Adapting David Pearce's noir quartet, directors Jarrold, Marsh, and Tucker create a triptych of evil illustrating the wickedness of man.
As one young schoolgirl disappears, another girl is found dead - swan wings sewn to her back and the word 4luv scratched onto her body. For a Yorkshire police department in decay, this is the starting-point of an investigation that will expose the rotting underbelly of their society. Each part told from a different perspective - a cocky young journalist in 1974, a senior copper from Manchester brought in to clear up corruption in 1980, a middle-aged solicitor in 1983 - the concept of man's evil is twisted inside out, presented alternately as systematic, mythical, and banal.

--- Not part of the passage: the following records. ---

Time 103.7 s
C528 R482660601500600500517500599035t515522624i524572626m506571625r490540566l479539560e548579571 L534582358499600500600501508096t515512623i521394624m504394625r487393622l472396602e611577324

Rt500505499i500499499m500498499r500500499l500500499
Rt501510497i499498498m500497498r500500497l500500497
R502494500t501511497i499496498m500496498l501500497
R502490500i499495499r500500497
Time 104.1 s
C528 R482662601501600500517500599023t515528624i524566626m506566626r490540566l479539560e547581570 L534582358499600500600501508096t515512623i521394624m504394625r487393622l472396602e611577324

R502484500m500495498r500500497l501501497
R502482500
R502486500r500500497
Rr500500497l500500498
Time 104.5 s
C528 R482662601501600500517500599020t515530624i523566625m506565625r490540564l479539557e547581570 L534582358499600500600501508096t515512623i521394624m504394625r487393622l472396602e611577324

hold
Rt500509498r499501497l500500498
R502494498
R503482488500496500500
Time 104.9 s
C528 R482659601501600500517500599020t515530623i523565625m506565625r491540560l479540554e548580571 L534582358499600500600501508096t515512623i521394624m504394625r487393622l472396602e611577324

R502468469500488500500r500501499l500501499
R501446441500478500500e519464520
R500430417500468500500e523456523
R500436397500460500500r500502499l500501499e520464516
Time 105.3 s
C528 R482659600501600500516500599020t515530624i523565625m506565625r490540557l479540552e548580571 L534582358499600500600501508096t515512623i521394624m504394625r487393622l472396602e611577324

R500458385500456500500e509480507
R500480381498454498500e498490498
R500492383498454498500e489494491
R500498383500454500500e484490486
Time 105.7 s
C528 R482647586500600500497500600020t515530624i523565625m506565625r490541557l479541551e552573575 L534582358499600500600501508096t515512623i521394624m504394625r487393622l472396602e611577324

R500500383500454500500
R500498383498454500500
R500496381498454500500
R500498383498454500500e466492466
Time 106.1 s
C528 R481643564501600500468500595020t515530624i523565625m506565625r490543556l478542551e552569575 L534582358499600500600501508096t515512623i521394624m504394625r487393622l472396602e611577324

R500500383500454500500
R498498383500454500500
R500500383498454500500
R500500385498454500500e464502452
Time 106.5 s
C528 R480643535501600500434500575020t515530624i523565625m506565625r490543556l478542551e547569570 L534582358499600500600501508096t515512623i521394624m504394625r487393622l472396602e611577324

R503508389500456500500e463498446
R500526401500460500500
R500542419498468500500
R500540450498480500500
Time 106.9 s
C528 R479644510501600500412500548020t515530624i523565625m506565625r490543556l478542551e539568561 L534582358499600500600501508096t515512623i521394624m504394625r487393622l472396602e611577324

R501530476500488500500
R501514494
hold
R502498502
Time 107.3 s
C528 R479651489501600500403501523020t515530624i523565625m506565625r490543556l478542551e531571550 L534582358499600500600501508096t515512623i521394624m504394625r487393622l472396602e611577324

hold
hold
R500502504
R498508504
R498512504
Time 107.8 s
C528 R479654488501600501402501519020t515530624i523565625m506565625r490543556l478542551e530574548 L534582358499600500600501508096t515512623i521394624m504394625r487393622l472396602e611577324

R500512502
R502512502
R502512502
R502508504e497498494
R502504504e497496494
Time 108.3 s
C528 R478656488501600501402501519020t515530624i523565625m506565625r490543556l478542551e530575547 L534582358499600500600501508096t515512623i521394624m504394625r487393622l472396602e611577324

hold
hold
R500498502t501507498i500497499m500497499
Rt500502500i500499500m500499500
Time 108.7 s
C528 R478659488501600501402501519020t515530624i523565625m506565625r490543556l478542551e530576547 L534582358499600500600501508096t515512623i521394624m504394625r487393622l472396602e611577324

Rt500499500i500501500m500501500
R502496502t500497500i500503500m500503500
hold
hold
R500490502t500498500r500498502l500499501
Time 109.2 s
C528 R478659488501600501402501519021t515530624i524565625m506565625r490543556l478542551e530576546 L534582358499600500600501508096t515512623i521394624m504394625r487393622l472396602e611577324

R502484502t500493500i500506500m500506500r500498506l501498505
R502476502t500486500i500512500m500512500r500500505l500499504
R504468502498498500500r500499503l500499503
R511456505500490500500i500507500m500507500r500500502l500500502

The burden of adaptation is split between Jarrold, Marsh and Tucker - each of whom brings their own sense of style to this piece of Yorkshire gothic. We are plunged from nicotine-stained interiors shot on 16mm straight into apocalyptic vistas shot on 35 mm. These switches in literary and visual register makes for a deeply unnerving look into the black heart of man.
LEE BLANCHARD
| Title | Red Riding Trilogy: 1980 |
| Director | James Marsh |
| Country | UK |
| Prod. year | 2009 |
| Length | 93 min |
| Fest. year | 2009 |
| Section | Open Zone |
See all the festival films from 2009 »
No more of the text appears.